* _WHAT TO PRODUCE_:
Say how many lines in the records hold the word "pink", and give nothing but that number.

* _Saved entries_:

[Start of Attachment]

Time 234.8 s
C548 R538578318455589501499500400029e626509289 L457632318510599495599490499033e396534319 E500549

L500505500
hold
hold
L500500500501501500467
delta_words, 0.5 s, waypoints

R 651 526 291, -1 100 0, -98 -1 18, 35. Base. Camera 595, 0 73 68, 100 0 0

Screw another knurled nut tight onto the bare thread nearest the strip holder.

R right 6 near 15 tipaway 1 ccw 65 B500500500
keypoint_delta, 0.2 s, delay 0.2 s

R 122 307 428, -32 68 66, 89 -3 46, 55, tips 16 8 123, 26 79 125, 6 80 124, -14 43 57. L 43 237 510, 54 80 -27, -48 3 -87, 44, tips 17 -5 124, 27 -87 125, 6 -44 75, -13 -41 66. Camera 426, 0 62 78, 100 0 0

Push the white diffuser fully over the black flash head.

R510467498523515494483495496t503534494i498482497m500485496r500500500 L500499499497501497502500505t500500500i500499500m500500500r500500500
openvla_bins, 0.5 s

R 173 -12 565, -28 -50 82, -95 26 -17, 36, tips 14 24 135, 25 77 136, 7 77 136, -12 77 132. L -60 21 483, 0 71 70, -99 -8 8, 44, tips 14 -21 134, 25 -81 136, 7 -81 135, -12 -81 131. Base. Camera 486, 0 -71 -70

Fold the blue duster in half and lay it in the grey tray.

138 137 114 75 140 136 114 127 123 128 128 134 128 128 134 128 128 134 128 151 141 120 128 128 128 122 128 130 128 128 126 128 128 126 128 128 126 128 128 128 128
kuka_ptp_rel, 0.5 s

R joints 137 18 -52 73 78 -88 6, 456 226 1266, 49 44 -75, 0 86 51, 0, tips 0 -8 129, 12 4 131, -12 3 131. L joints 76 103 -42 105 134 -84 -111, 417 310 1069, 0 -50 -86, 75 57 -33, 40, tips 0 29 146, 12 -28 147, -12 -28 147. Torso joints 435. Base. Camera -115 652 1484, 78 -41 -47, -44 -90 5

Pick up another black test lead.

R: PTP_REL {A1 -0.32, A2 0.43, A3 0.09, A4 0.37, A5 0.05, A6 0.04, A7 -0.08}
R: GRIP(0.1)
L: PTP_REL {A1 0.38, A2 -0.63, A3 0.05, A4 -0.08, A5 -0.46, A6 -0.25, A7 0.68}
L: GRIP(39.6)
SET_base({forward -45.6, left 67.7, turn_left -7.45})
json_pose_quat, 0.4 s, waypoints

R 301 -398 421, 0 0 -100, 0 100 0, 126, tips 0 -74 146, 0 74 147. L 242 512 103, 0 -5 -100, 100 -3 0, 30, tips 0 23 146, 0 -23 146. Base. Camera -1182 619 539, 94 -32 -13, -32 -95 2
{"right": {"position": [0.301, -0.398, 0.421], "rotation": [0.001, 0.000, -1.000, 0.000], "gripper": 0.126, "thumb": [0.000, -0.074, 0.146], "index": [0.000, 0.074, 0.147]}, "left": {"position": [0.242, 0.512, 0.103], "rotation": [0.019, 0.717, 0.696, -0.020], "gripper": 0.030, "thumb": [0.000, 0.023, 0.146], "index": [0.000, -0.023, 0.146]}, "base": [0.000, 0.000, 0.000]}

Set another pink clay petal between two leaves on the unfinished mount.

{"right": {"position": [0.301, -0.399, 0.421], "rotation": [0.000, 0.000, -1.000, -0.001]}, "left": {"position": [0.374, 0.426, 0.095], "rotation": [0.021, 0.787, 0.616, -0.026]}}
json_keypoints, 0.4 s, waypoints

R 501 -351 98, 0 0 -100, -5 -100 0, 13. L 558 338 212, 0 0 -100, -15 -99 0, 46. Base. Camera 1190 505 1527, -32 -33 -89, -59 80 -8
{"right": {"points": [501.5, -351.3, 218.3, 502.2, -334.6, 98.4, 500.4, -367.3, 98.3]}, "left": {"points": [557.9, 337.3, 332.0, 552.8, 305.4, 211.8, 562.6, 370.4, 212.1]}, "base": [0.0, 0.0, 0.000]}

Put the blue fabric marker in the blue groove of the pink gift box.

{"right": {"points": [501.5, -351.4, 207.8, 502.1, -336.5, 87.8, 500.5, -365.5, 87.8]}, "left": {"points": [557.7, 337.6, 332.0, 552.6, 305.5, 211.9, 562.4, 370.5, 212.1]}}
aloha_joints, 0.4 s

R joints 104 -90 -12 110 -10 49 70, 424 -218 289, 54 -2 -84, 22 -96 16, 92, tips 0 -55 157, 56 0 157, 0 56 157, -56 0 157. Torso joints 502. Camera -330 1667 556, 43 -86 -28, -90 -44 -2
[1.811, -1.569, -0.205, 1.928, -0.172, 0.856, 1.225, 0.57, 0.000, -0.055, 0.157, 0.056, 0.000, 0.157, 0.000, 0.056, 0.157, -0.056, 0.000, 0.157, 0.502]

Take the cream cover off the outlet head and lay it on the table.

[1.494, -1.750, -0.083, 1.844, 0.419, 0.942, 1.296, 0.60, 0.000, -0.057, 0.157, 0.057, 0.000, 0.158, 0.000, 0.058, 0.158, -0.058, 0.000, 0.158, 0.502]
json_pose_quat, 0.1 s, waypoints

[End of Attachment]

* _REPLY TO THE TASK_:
2